Mr. Cullum used social media, his wildlife contacts and the Wildlife Rescue of East Hampton mobile phone application to get the word out about a hurt hawk in need of hasty transport.

Susan Jaffie and Dee McGuire Renos transported the hawk to the East End Veterinary Center in Riverhead, where Dr. Scarlett Magda determined that it had a 3-centimeter tear in its esophagus near where the neck meets its chest.

Dr. Magda said that the hawk arrived at the facility in critical condition, and that while she could not determine the cause of the wound, she noted a large femur bone in the hawk’s intestines that led her to believe that the hawk had been eating a large animal.

“I’ve seen gunshot wounds in a hawk, but a laceration is unusual, because it’s a predator species that tends to be independent,” said the veterinarian, meaning that hawks are rarely preyed upon, if at all.

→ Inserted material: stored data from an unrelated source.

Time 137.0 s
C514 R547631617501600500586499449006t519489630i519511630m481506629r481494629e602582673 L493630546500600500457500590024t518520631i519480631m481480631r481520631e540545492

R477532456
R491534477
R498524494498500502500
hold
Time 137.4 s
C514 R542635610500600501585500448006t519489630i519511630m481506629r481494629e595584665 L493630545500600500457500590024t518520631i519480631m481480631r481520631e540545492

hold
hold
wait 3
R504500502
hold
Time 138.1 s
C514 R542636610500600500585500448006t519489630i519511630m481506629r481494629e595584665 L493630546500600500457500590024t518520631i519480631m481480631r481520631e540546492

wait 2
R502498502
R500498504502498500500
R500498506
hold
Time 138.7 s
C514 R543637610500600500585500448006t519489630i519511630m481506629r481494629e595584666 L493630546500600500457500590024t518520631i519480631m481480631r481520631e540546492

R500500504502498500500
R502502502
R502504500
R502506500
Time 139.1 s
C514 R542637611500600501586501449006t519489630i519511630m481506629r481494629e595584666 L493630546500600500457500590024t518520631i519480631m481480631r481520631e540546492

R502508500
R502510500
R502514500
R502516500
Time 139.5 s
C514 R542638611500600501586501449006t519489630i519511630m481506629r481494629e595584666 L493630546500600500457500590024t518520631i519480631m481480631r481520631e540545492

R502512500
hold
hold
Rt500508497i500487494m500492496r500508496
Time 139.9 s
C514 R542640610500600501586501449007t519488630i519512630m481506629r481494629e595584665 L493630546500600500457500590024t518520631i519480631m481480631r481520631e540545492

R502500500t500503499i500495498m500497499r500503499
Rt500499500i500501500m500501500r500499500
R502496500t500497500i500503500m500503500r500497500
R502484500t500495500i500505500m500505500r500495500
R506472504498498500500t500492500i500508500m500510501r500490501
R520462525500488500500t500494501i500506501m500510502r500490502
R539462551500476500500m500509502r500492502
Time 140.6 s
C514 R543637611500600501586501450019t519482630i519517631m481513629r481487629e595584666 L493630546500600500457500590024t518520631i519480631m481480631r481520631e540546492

Dr. Magda stitched up the bird and the center sent it to the Evelyn Alexander Wildlife Rescue Center in Hampton Bays the next day for rehabilitation.

Virginia Frati, executive director of the rescue center, said on Thursday that the hawk was not yet back to eating solid food, and that the wound would take about two to three weeks to heal. The hawk will then need a week to exercise outdoors to regain its strength, meaning that it will be a month before it can be released back into the wild.

Mr. Cullum expressed gratitude for the immediacy of help from the local community.

“It’s a really great thing,” he said. “Everyone came out to help this bird—and when it survives, how awesome is that?”